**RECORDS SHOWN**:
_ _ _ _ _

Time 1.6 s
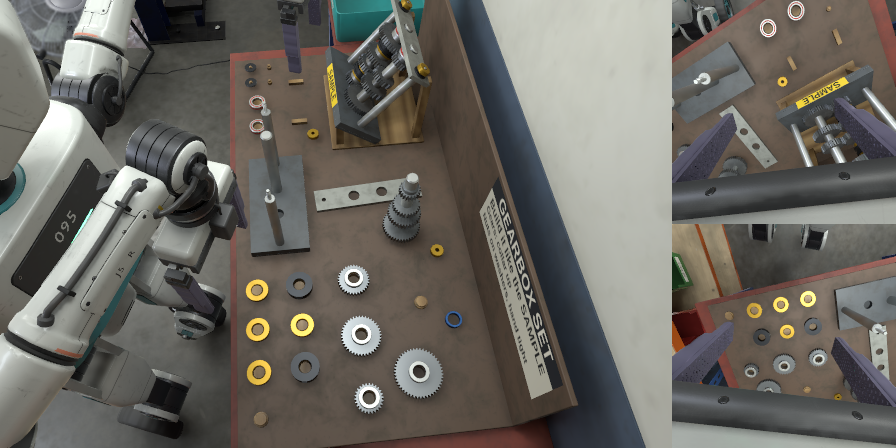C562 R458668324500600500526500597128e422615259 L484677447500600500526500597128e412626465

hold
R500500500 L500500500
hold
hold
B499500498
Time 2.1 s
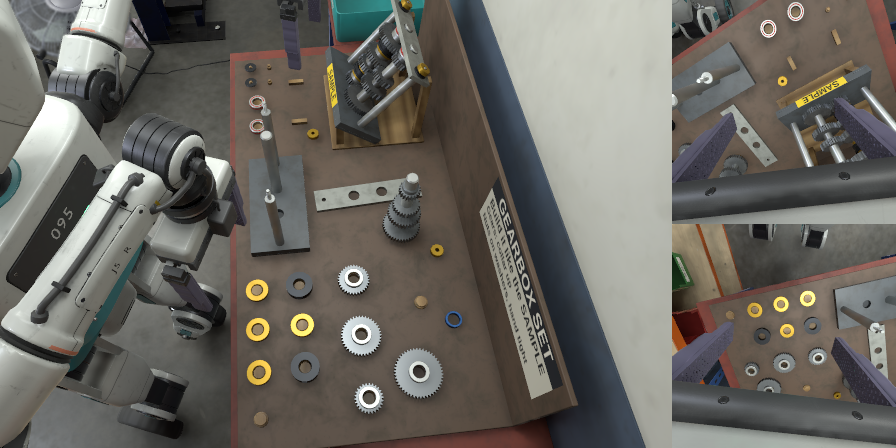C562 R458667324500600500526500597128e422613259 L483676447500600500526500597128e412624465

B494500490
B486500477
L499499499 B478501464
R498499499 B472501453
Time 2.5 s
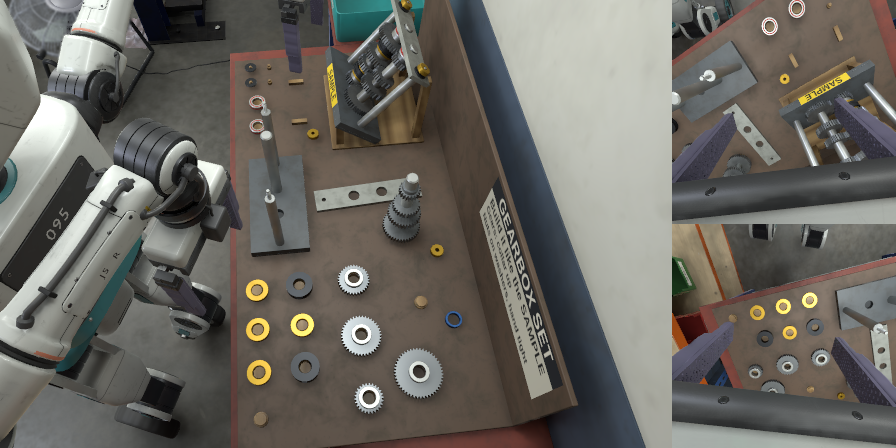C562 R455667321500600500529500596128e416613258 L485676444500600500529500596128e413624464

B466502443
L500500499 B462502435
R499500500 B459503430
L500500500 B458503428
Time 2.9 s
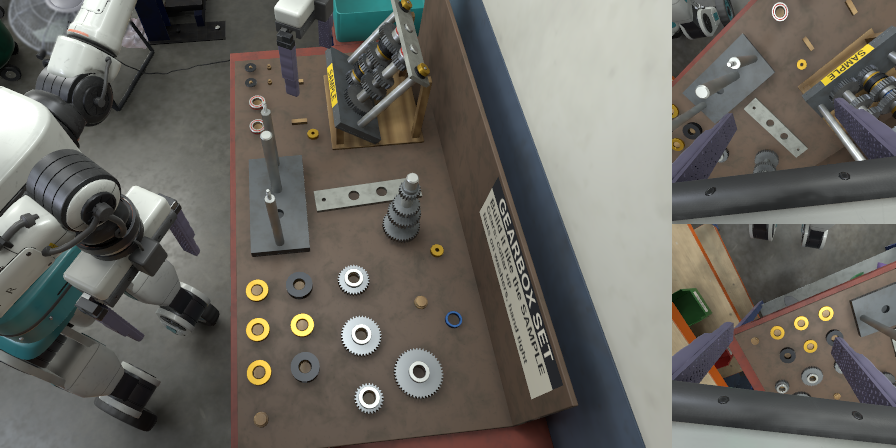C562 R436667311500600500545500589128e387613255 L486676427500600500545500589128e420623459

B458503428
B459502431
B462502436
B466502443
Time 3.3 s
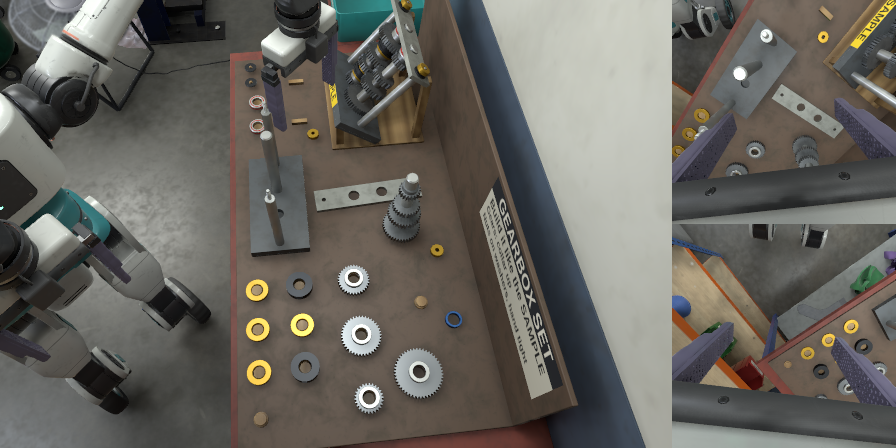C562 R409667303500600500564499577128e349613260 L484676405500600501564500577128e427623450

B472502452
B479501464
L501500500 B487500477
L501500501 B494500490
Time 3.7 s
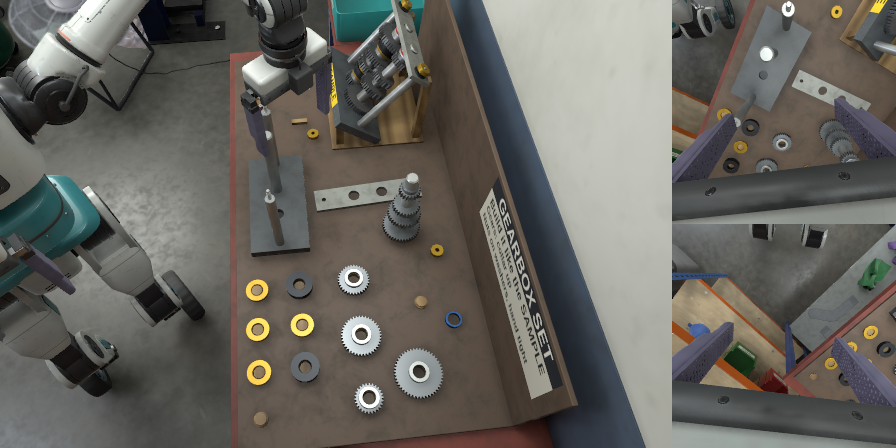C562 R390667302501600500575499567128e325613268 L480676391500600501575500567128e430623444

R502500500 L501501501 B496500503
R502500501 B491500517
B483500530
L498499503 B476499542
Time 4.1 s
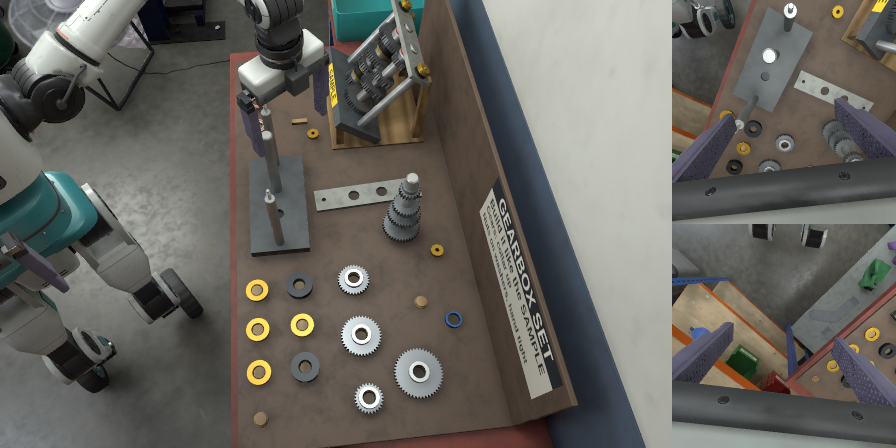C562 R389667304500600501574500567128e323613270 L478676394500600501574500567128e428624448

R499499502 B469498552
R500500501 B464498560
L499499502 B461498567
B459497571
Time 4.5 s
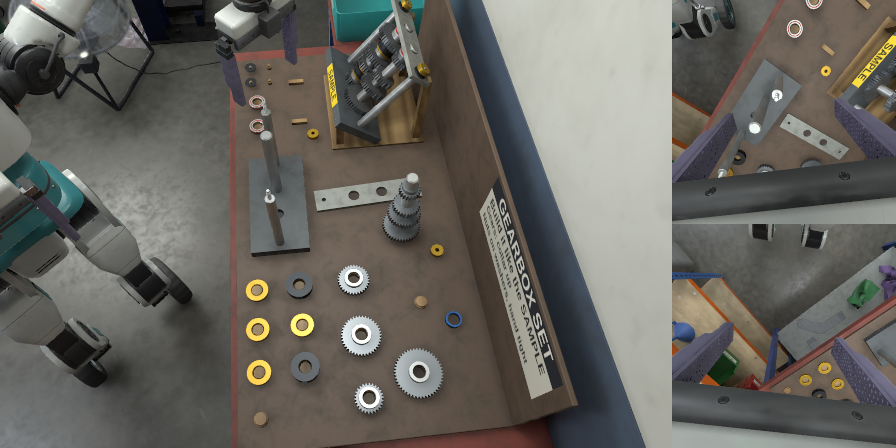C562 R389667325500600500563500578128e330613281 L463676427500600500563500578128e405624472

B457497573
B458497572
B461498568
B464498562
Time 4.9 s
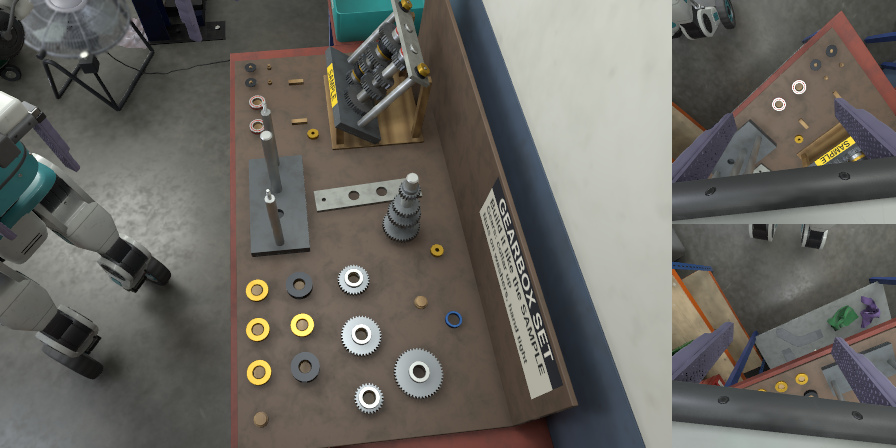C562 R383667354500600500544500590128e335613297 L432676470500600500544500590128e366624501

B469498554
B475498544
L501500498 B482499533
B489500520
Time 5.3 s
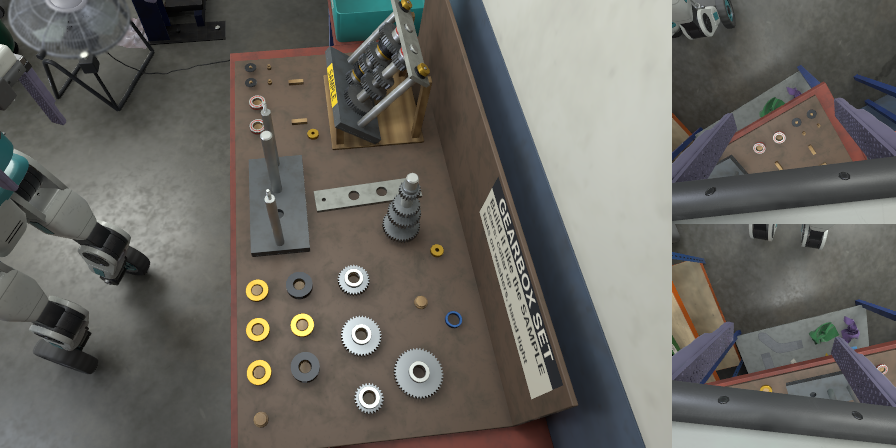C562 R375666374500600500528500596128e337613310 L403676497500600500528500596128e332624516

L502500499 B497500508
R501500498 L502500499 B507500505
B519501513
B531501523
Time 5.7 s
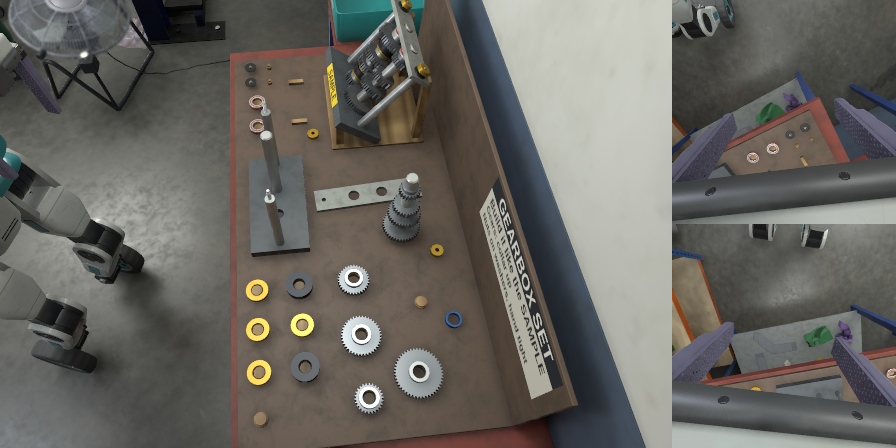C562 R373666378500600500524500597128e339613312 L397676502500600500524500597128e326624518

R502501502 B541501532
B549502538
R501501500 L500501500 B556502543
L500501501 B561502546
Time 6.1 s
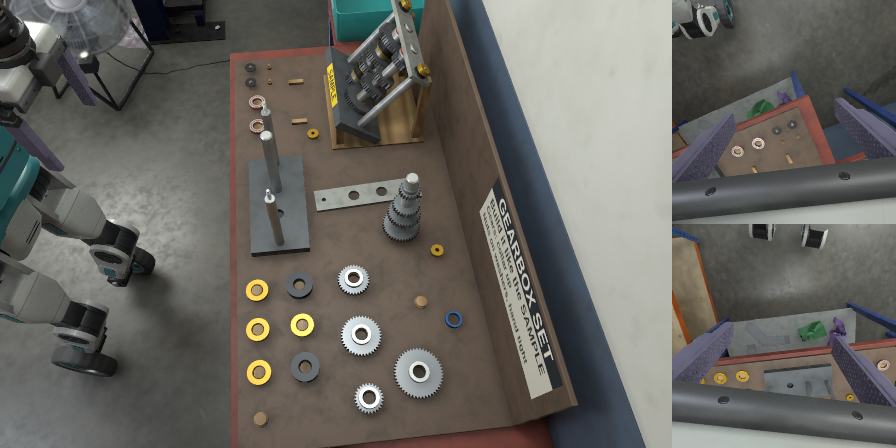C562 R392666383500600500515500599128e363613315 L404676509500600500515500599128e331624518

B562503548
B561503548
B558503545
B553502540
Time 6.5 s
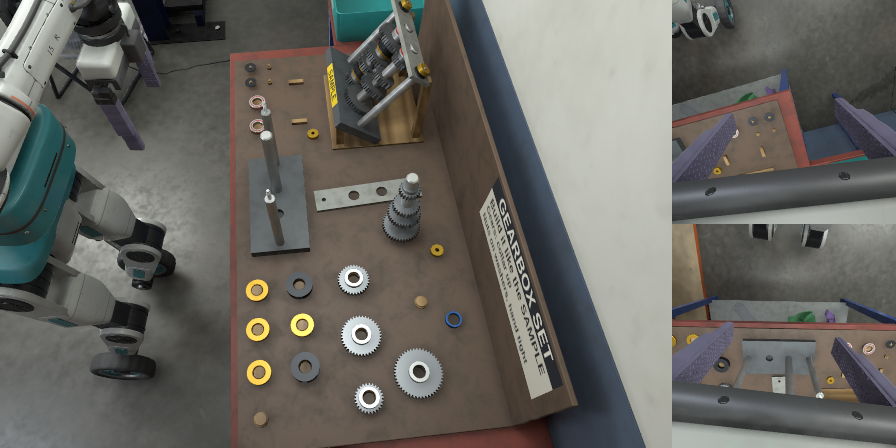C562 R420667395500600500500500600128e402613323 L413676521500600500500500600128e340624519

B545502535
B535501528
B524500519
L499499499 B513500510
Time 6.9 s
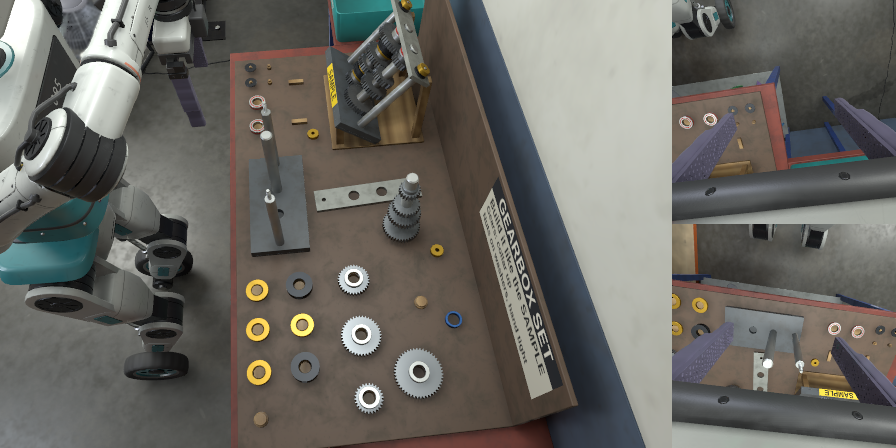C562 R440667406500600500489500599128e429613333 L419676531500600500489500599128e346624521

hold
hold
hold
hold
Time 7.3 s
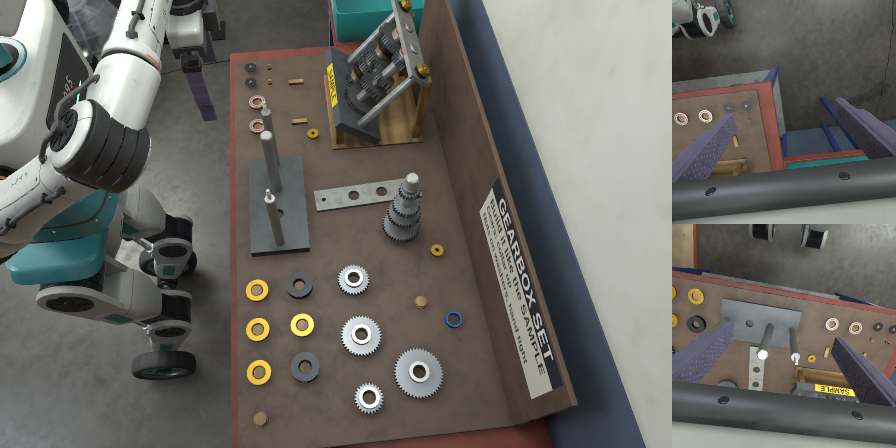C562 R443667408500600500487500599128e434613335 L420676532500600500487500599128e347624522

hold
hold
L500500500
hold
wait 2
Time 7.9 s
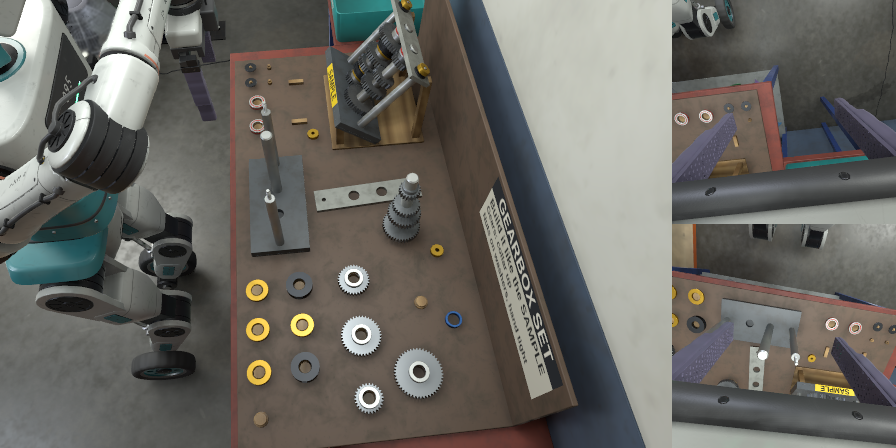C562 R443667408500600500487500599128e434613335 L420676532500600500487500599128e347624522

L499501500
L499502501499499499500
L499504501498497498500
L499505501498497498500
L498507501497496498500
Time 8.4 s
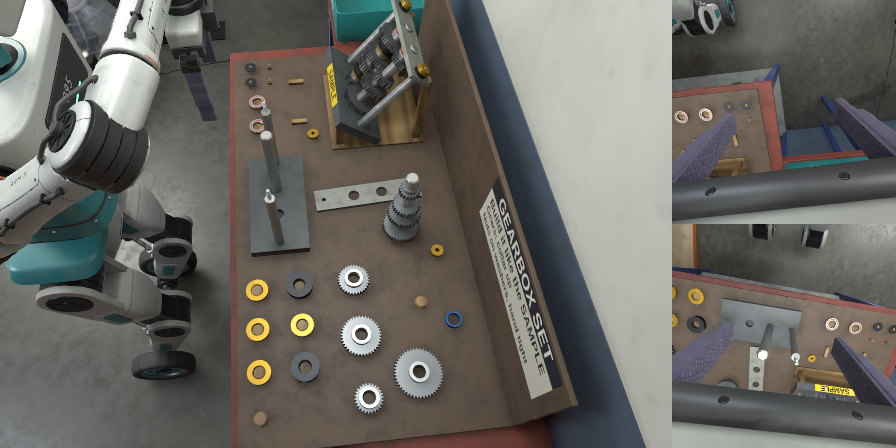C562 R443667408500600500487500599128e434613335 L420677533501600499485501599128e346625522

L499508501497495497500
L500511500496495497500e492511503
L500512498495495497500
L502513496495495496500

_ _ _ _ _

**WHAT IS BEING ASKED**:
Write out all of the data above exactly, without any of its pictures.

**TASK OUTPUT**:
Time 1.6 s
C562 R458668324500600500526500597128e422615259 L484677447500600500526500597128e412626465

hold
R500500500 L500500500
hold
hold
B499500498
Time 2.1 s
C562 R458667324500600500526500597128e422613259 L483676447500600500526500597128e412624465

B494500490
B486500477
L499499499 B478501464
R498499499 B472501453
Time 2.5 s
C562 R455667321500600500529500596128e416613258 L485676444500600500529500596128e413624464

B466502443
L500500499 B462502435
R499500500 B459503430
L500500500 B458503428
Time 2.9 s
C562 R436667311500600500545500589128e387613255 L486676427500600500545500589128e420623459

B458503428
B459502431
B462502436
B466502443
Time 3.3 s
C562 R409667303500600500564499577128e349613260 L484676405500600501564500577128e427623450

B472502452
B479501464
L501500500 B487500477
L501500501 B494500490
Time 3.7 s
C562 R390667302501600500575499567128e325613268 L480676391500600501575500567128e430623444

R502500500 L501501501 B496500503
R502500501 B491500517
B483500530
L498499503 B476499542
Time 4.1 s
C562 R389667304500600501574500567128e323613270 L478676394500600501574500567128e428624448

R499499502 B469498552
R500500501 B464498560
L499499502 B461498567
B459497571
Time 4.5 s
C562 R389667325500600500563500578128e330613281 L463676427500600500563500578128e405624472

B457497573
B458497572
B461498568
B464498562
Time 4.9 s
C562 R383667354500600500544500590128e335613297 L432676470500600500544500590128e366624501

B469498554
B475498544
L501500498 B482499533
B489500520
Time 5.3 s
C562 R375666374500600500528500596128e337613310 L403676497500600500528500596128e332624516

L502500499 B497500508
R501500498 L502500499 B507500505
B519501513
B531501523
Time 5.7 s
C562 R373666378500600500524500597128e339613312 L397676502500600500524500597128e326624518

R502501502 B541501532
B549502538
R501501500 L500501500 B556502543
L500501501 B561502546
Time 6.1 s
C562 R392666383500600500515500599128e363613315 L404676509500600500515500599128e331624518

B562503548
B561503548
B558503545
B553502540
Time 6.5 s
C562 R420667395500600500500500600128e402613323 L413676521500600500500500600128e340624519

B545502535
B535501528
B524500519
L499499499 B513500510
Time 6.9 s
C562 R440667406500600500489500599128e429613333 L419676531500600500489500599128e346624521

hold
hold
hold
hold
Time 7.3 s
C562 R443667408500600500487500599128e434613335 L420676532500600500487500599128e347624522

hold
hold
L500500500
hold
wait 2
Time 7.9 s
C562 R443667408500600500487500599128e434613335 L420676532500600500487500599128e347624522

L499501500
L499502501499499499500
L499504501498497498500
L499505501498497498500
L498507501497496498500
Time 8.4 s
C562 R443667408500600500487500599128e434613335 L420677533501600499485501599128e346625522

L499508501497495497500
L500511500496495497500e492511503
L500512498495495497500
L502513496495495496500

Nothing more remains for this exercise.